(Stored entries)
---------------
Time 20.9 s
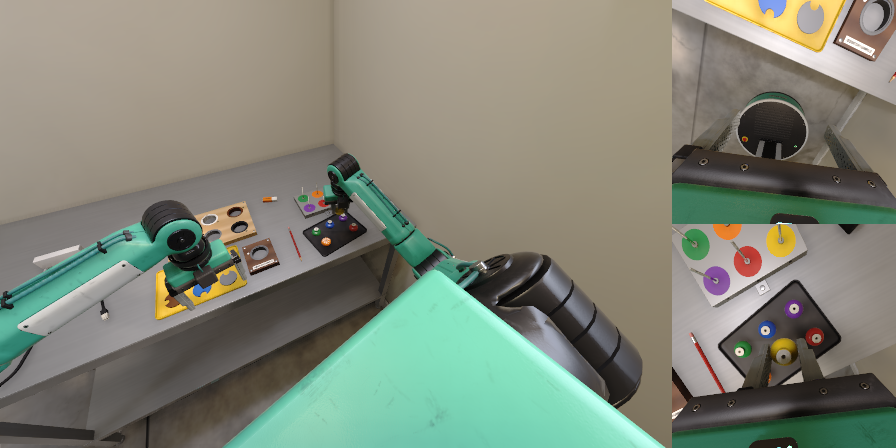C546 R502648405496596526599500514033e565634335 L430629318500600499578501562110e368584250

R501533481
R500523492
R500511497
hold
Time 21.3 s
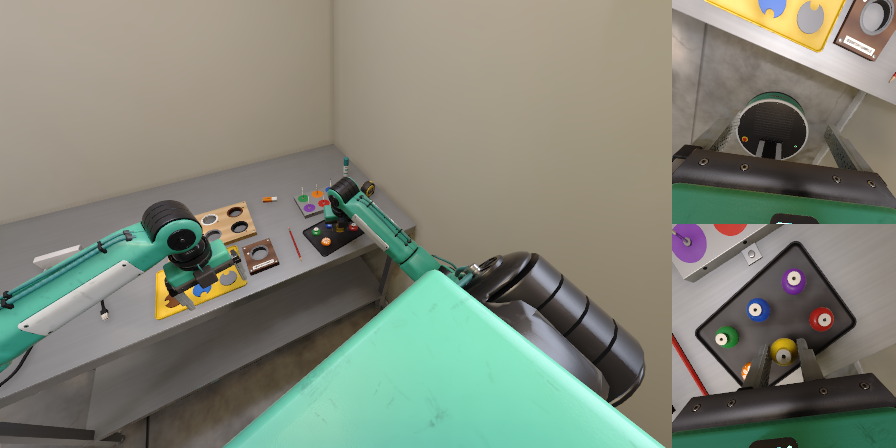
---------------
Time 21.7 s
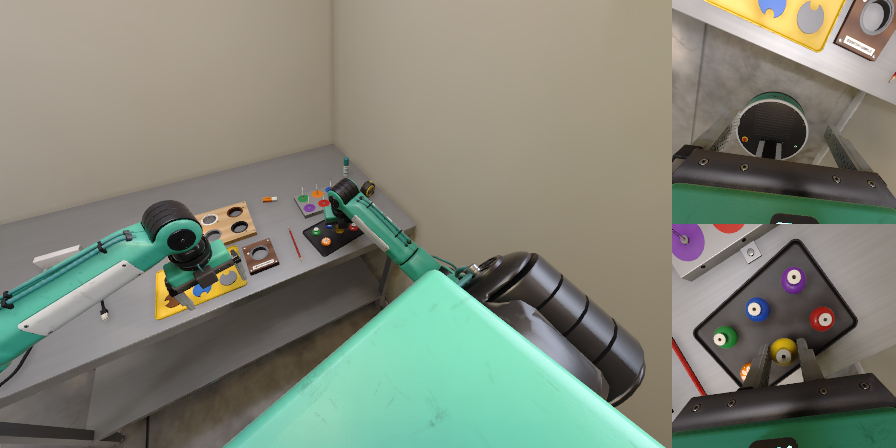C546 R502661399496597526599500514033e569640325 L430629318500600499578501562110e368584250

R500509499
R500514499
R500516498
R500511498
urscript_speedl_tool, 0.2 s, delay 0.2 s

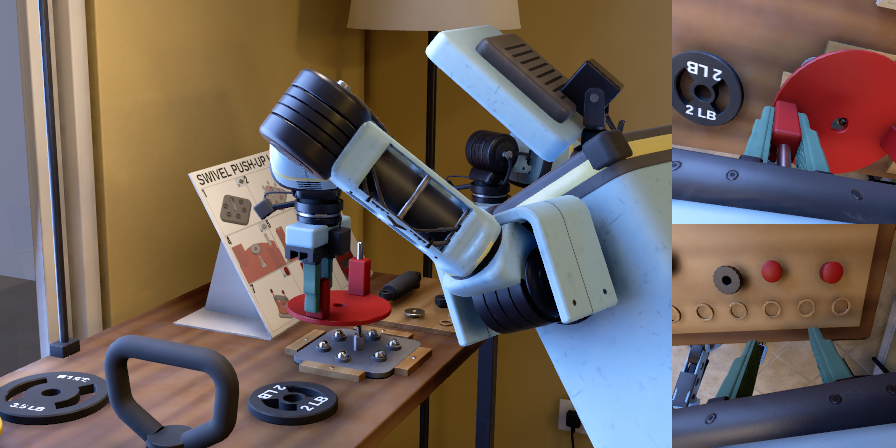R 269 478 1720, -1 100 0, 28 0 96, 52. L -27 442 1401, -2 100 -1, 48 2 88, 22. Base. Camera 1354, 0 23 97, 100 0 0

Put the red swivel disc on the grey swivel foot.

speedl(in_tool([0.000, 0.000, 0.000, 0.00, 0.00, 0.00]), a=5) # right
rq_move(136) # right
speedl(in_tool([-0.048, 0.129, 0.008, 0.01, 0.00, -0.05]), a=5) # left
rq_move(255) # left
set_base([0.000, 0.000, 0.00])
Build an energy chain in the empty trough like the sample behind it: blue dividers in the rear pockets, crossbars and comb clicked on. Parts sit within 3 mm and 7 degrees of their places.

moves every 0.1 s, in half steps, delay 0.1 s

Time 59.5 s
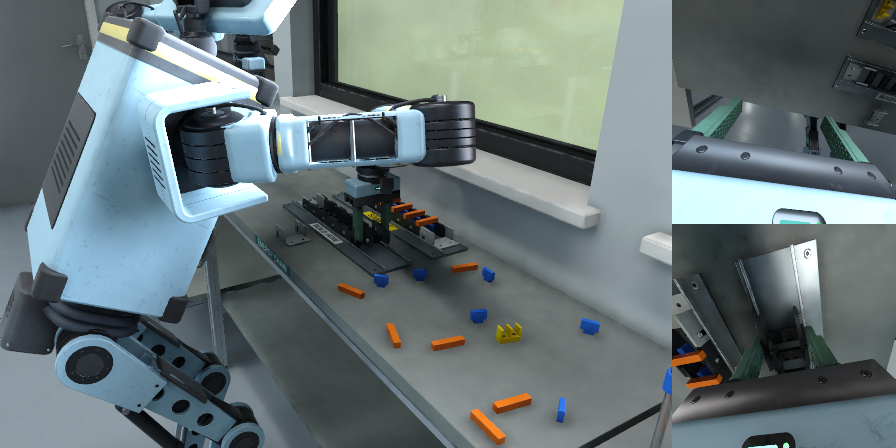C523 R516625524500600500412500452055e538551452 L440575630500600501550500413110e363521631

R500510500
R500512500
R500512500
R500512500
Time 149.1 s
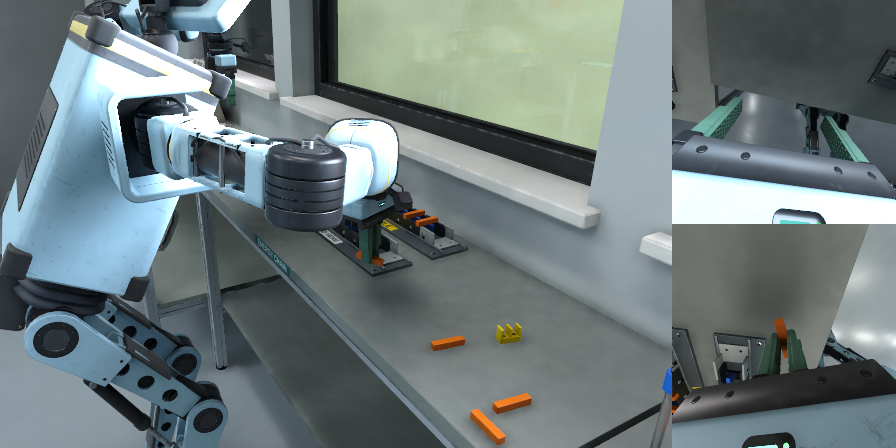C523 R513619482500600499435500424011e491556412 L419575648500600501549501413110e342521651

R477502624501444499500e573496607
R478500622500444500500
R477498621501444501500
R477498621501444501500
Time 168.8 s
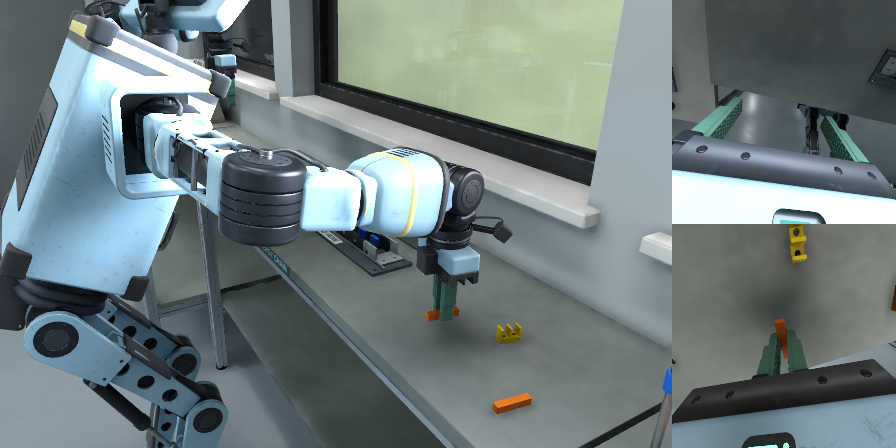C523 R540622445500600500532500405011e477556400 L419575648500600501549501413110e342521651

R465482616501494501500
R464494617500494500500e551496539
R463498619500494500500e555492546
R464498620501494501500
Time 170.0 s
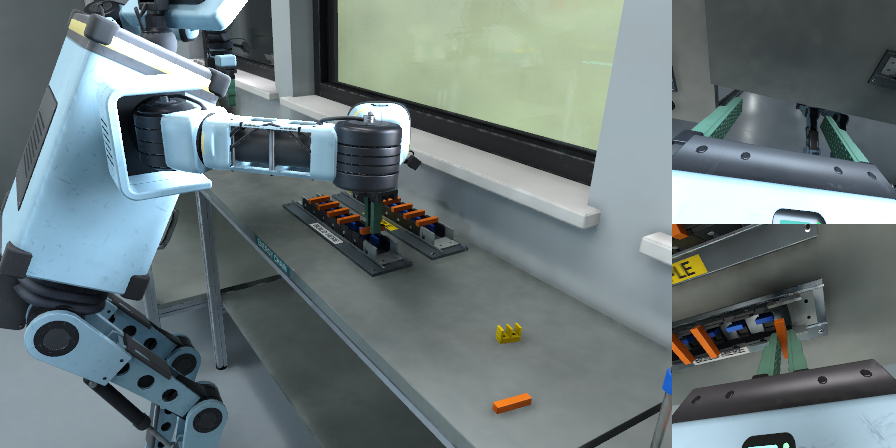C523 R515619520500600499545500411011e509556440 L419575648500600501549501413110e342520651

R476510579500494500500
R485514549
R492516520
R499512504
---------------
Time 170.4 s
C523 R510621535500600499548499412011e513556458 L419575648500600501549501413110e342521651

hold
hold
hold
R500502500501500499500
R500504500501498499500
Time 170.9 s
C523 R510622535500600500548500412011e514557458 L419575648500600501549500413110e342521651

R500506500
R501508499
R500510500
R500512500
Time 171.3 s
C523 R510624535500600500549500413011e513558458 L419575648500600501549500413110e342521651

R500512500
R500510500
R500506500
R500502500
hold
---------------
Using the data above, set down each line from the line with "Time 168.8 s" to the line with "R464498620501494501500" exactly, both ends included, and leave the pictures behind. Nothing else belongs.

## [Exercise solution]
Time 168.8 s
C523 R540622445500600500532500405011e477556400 L419575648500600501549501413110e342521651

R465482616501494501500
R464494617500494500500e551496539
R463498619500494500500e555492546
R464498620501494501500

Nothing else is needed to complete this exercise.